This repository contains the software for our paper "Investigating Explanatory Factors of Machine Learning Modelsfor Plant Classification". We provide an installation script, which installs all needed Python libraries. Note, this repository is based and ws tested under:
- Ubuntu 20.04
- CUDA 11.2 and Tensorflow2
- Python 3.8
- R 4.1.0
If you are using our software, please cite our work.
Please use the bash script provided to install the used software. Note, that R is not installed in this way. This repository is heavily based on the NVIDIA docker container and machine learning docker container. Docker is not mandaroty but it will simplify the processing.
To install the used software, please run the install.bash script with the -I and -i flag. This will result in two virtual environments in the Python folder. If there was any error, you can check the log files in the Python folder.

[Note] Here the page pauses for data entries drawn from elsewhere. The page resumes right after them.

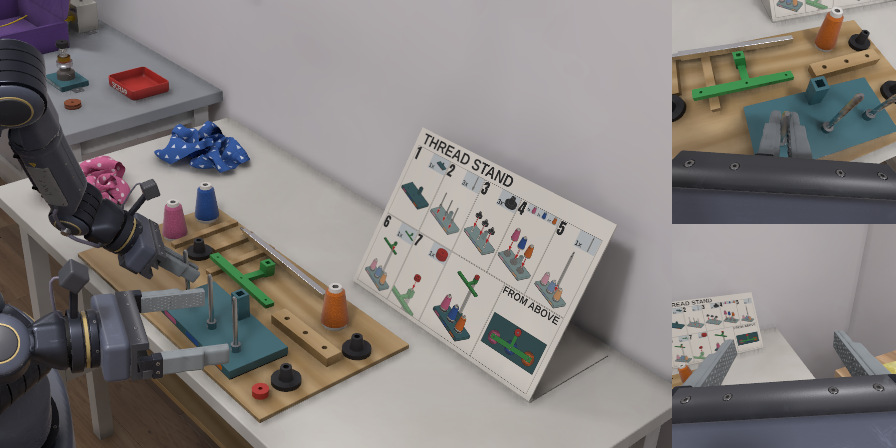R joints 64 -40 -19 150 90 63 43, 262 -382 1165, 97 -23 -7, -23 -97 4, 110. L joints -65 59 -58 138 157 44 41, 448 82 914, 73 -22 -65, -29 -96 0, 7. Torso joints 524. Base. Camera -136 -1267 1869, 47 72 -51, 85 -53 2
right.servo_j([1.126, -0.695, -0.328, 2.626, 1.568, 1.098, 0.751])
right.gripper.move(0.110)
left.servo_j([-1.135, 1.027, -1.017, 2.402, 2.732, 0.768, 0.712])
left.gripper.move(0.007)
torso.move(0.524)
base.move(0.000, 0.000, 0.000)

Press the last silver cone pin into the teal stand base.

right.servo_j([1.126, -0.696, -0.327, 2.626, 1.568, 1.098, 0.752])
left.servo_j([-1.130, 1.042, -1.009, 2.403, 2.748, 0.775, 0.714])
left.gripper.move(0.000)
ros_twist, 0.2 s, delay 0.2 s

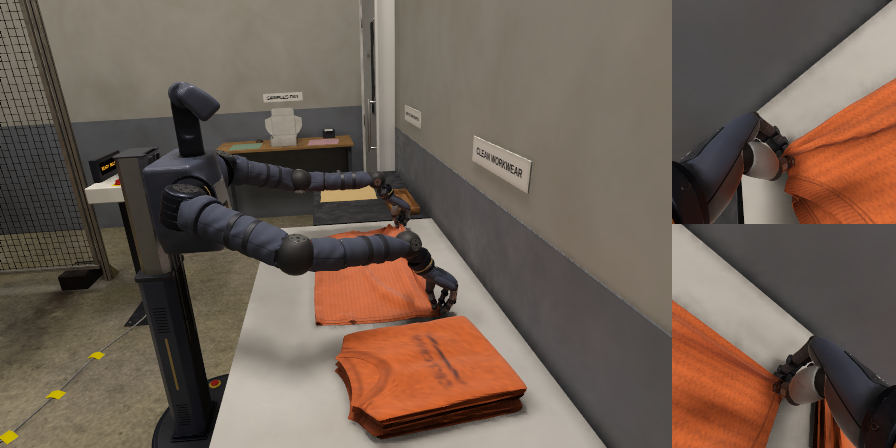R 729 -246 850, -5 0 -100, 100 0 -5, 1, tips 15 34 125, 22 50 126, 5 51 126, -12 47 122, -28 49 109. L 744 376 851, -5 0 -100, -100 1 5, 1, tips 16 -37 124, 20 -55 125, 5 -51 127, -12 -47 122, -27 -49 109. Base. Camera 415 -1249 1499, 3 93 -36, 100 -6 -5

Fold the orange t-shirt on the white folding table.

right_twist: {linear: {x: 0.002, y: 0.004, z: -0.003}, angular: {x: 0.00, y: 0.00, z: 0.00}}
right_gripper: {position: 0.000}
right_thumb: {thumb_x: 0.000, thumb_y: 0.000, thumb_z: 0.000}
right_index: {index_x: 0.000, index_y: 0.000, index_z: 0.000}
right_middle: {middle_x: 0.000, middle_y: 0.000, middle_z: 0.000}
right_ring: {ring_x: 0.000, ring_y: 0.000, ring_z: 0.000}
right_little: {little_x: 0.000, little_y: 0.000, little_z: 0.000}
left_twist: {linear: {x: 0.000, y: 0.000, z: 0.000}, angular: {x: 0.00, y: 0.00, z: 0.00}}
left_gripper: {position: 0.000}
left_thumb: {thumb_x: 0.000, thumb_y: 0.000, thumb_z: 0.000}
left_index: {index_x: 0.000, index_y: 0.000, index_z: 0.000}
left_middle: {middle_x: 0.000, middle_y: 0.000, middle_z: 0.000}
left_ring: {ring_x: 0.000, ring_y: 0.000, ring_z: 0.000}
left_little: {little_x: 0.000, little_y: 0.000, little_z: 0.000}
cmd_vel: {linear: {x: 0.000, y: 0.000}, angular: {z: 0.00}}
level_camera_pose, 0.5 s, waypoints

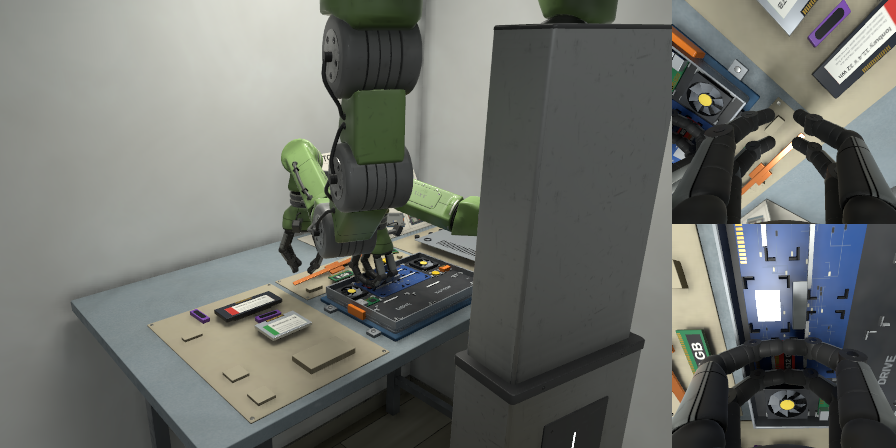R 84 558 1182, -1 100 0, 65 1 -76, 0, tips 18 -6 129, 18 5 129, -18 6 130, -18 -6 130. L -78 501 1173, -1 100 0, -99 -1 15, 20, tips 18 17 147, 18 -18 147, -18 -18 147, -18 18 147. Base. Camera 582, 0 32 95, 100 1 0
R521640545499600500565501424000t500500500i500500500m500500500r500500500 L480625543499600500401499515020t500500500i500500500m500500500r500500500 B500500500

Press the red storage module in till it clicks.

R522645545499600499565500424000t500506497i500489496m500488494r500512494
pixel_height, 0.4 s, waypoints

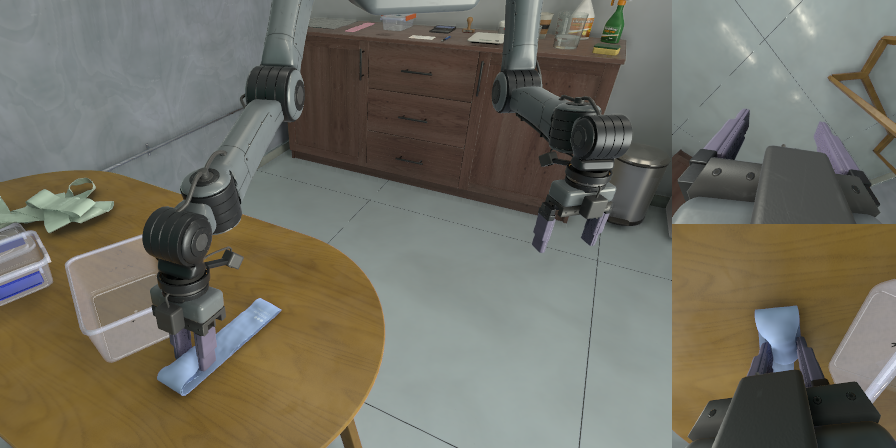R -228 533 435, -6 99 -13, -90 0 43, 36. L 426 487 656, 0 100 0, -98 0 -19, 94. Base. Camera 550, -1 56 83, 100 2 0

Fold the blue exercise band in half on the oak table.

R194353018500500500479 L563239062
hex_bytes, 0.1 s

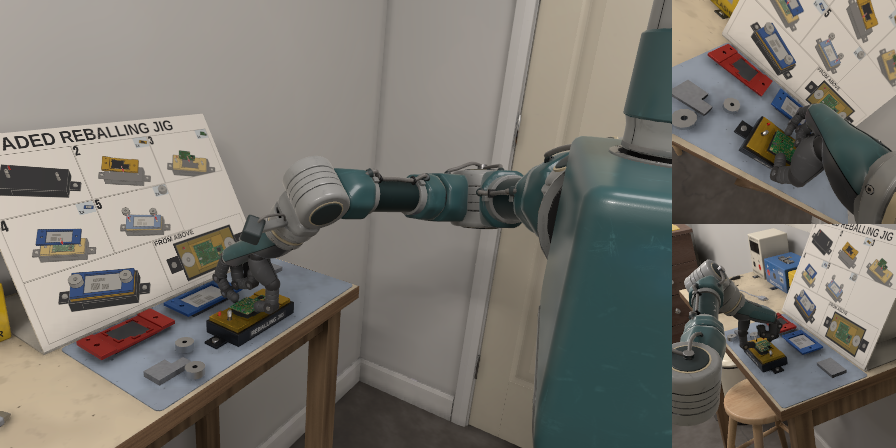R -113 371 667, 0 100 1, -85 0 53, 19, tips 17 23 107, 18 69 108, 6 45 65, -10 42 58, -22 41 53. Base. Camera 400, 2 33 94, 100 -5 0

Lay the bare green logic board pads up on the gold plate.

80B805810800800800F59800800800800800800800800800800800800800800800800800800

This repository is organized using the following folder structure:
- Python: This folder contains the installation scripts, the Python VEs as well as some main processing scripts such as B-GP-LVM classes
- data: Run the scripts in this folder to generate the images (CNN and cAE) and training csv files (B-GP-LVM)
- Autoencoder: Rund the bash script in this folder to train several convolutional autoencoder.
- GPLVM: Run both bash scripts to estimate the latent data representation as well as the heatmaps for the latent space.
- results: Some results for this README file
- Analysis: The statistical analysis of the estimated models
- Autoencoder: Autoencoder code selection
- Classification: CNN, CNN visualization (LRP+Sykacek's sampling), SVM including global optimization, index creation for McNemar test as well as model comparison scripts.
- FeatureSelection: Relevance based features selection R script
- FeatureViz: Visualization scripts
- Prediction: Prediction of the features of the estimated optimal unsupervised models
Some selected results are available in the ''results'' folder. You can see the prediction performance comparison in the following figures.
We see, that the CNN outperforms the other classification methodologies. However, we can analyse the resons for CNN classification using LRP and Sykacek's sampling method for saliency maps.
In contrast to that, the B-GP-LVM as well as cAE features can be visualized before classification.